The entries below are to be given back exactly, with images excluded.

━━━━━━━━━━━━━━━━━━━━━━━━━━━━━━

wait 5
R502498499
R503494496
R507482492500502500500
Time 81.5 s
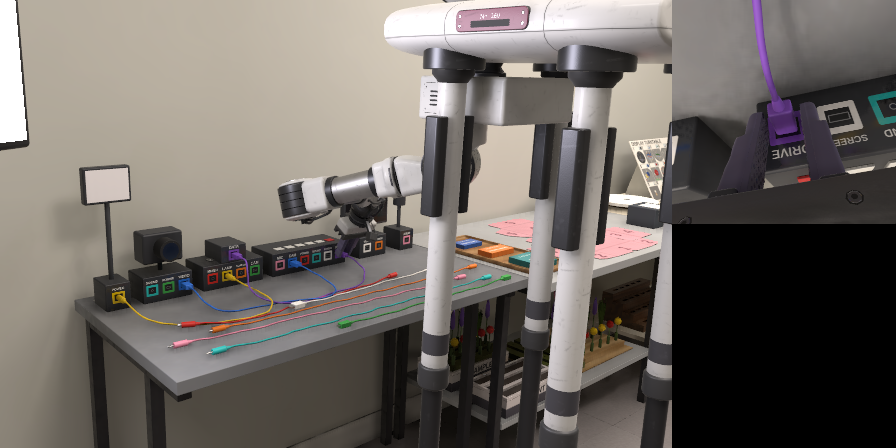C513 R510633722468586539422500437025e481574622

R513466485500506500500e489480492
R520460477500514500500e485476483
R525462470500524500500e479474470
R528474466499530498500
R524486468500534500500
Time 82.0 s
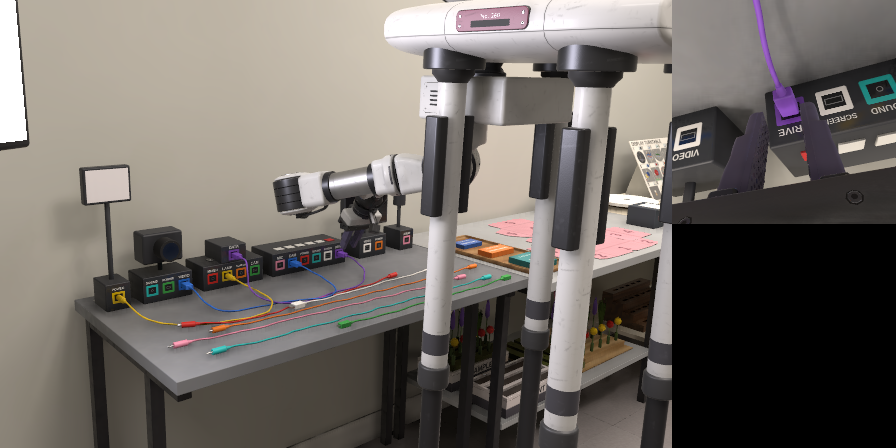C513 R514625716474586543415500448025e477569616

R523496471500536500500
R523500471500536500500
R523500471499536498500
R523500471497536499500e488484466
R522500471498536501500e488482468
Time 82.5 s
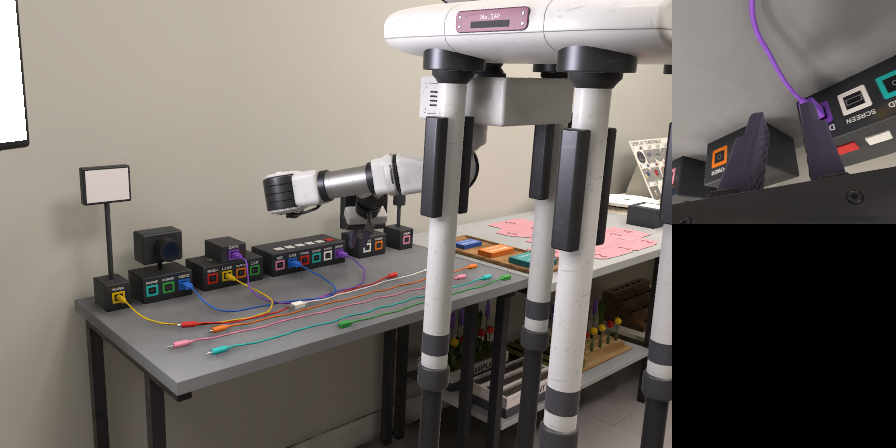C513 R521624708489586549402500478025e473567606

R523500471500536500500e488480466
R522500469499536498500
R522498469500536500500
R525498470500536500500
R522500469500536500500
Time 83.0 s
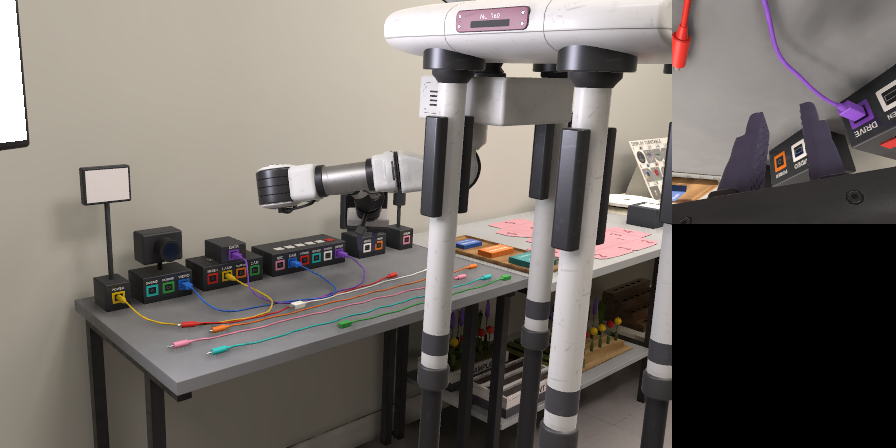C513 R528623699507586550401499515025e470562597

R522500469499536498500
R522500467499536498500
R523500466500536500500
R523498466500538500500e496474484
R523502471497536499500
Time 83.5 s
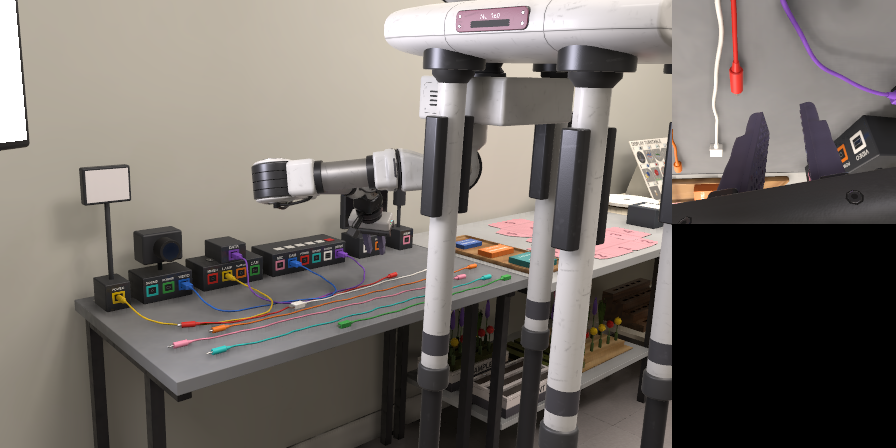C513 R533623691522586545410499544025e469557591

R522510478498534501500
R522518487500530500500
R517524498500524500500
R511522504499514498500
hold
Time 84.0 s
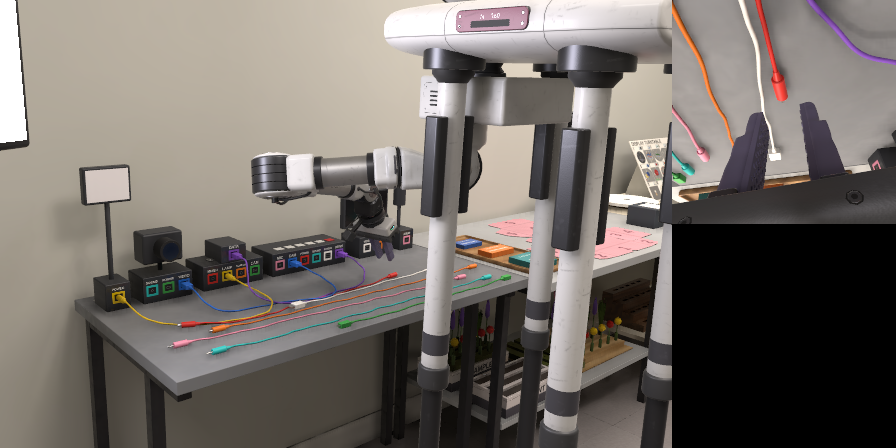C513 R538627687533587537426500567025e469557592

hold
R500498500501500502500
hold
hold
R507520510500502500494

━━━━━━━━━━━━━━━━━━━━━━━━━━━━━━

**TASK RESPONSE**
wait 5
R502498499
R503494496
R507482492500502500500
Time 81.5 s
C513 R510633722468586539422500437025e481574622

R513466485500506500500e489480492
R520460477500514500500e485476483
R525462470500524500500e479474470
R528474466499530498500
R524486468500534500500
Time 82.0 s
C513 R514625716474586543415500448025e477569616

R523496471500536500500
R523500471500536500500
R523500471499536498500
R523500471497536499500e488484466
R522500471498536501500e488482468
Time 82.5 s
C513 R521624708489586549402500478025e473567606

R523500471500536500500e488480466
R522500469499536498500
R522498469500536500500
R525498470500536500500
R522500469500536500500
Time 83.0 s
C513 R528623699507586550401499515025e470562597

R522500469499536498500
R522500467499536498500
R523500466500536500500
R523498466500538500500e496474484
R523502471497536499500
Time 83.5 s
C513 R533623691522586545410499544025e469557591

R522510478498534501500
R522518487500530500500
R517524498500524500500
R511522504499514498500
hold
Time 84.0 s
C513 R538627687533587537426500567025e469557592

hold
R500498500501500502500
hold
hold
R507520510500502500494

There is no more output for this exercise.